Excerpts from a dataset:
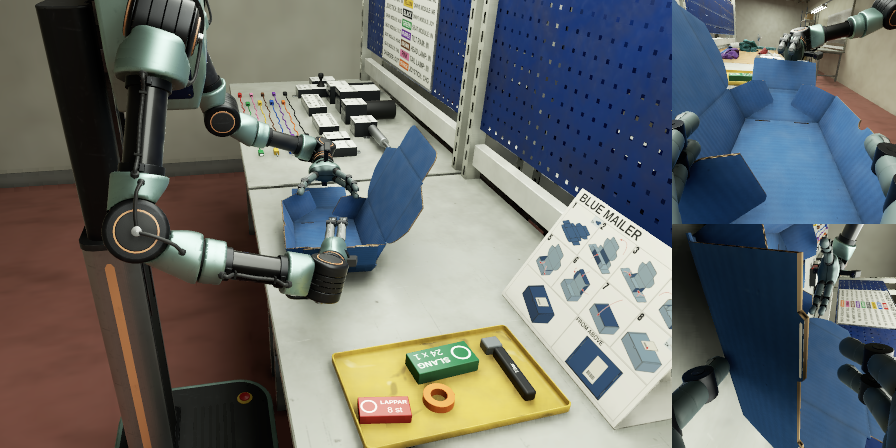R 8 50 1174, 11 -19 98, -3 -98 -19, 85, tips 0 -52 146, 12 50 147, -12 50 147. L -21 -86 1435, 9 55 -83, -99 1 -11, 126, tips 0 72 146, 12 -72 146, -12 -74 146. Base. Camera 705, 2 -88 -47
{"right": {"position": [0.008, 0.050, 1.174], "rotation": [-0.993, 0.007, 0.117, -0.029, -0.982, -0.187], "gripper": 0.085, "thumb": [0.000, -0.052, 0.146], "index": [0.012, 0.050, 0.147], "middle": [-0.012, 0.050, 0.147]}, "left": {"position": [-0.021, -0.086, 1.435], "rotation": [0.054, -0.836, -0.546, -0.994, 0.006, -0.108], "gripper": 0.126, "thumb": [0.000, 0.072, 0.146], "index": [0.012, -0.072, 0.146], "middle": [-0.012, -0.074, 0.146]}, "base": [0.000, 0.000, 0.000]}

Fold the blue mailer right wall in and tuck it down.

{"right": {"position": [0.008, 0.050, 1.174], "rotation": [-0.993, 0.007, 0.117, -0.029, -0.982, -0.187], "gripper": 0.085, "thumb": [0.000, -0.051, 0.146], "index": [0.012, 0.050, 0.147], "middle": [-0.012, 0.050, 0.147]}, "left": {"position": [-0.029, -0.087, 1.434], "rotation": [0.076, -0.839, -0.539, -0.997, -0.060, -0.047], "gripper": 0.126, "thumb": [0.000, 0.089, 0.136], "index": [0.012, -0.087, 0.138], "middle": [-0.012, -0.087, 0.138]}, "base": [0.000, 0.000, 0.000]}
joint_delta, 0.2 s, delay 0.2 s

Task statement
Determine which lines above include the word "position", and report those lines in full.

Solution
{"right": {"position": [0.008, 0.050, 1.174], "rotation": [-0.993, 0.007, 0.117, -0.029, -0.982, -0.187], "gripper": 0.085, "thumb": [0.000, -0.052, 0.146], "index": [0.012, 0.050, 0.147], "middle": [-0.012, 0.050, 0.147]}, "left": {"position": [-0.021, -0.086, 1.435], "rotation": [0.054, -0.836, -0.546, -0.994, 0.006, -0.108], "gripper": 0.126, "thumb": [0.000, 0.072, 0.146], "index": [0.012, -0.072, 0.146], "middle": [-0.012, -0.074, 0.146]}, "base": [0.000, 0.000, 0.000]}
{"right": {"position": [0.008, 0.050, 1.174], "rotation": [-0.993, 0.007, 0.117, -0.029, -0.982, -0.187], "gripper": 0.085, "thumb": [0.000, -0.051, 0.146], "index": [0.012, 0.050, 0.147], "middle": [-0.012, 0.050, 0.147]}, "left": {"position": [-0.029, -0.087, 1.434], "rotation": [0.076, -0.839, -0.539, -0.997, -0.060, -0.047], "gripper": 0.126, "thumb": [0.000, 0.089, 0.136], "index": [0.012, -0.087, 0.138], "middle": [-0.012, -0.087, 0.138]}, "base": [0.000, 0.000, 0.000]}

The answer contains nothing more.